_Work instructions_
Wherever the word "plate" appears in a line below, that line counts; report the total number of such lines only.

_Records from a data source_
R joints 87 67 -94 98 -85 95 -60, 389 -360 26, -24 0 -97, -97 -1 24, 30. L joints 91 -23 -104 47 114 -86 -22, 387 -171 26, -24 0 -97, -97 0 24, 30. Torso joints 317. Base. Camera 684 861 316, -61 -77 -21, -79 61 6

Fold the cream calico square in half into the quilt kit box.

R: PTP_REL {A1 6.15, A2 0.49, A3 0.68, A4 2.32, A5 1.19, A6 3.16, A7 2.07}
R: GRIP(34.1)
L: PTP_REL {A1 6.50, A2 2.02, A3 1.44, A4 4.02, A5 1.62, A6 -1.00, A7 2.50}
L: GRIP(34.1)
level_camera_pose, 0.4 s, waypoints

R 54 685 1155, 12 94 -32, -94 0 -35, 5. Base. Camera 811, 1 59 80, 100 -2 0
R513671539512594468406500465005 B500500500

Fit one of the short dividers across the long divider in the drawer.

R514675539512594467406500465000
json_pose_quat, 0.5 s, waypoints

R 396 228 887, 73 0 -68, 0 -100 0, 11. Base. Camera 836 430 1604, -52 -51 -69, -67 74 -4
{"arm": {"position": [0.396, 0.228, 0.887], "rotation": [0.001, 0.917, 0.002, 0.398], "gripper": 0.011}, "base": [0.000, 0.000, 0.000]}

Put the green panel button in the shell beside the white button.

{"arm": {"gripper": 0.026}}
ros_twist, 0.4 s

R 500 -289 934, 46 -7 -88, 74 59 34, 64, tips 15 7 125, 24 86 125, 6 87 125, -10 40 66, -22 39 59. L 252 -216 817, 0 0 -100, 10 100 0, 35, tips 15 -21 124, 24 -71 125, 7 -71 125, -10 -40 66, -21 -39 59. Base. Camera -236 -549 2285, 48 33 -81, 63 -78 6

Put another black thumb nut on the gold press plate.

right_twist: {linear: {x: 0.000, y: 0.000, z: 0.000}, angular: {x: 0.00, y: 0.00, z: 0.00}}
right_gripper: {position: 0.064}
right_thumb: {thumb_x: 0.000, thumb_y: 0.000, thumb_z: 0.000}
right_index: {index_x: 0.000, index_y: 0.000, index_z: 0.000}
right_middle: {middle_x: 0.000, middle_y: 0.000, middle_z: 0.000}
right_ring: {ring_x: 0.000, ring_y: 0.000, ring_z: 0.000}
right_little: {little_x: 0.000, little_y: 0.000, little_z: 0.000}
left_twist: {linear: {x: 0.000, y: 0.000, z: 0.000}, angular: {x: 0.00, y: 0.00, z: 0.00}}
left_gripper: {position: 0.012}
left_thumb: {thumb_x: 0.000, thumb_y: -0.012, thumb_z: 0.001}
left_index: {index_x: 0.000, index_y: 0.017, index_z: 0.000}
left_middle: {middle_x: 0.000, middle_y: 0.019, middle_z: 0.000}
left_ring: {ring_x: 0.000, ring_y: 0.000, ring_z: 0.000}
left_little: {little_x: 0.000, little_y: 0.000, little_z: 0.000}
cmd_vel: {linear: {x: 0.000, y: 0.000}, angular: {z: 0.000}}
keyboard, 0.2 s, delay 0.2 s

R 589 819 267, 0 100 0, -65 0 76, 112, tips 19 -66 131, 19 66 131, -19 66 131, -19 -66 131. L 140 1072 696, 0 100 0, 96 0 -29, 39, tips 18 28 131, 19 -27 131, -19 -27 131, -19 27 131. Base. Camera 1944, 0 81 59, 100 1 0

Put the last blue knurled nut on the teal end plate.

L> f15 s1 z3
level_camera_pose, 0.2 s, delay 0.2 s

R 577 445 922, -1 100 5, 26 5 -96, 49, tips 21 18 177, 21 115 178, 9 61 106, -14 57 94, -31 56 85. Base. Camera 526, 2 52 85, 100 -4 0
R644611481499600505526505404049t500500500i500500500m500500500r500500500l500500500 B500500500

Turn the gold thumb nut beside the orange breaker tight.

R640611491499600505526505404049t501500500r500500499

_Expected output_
2